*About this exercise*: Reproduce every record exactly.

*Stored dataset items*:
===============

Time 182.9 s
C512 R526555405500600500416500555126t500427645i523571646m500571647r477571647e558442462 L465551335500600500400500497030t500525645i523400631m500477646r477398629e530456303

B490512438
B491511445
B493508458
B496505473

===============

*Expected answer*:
Time 182.9 s
C512 R526555405500600500416500555126t500427645i523571646m500571647r477571647e558442462 L465551335500600500400500497030t500525645i523400631m500477646r477398629e530456303

B490512438
B491511445
B493508458
B496505473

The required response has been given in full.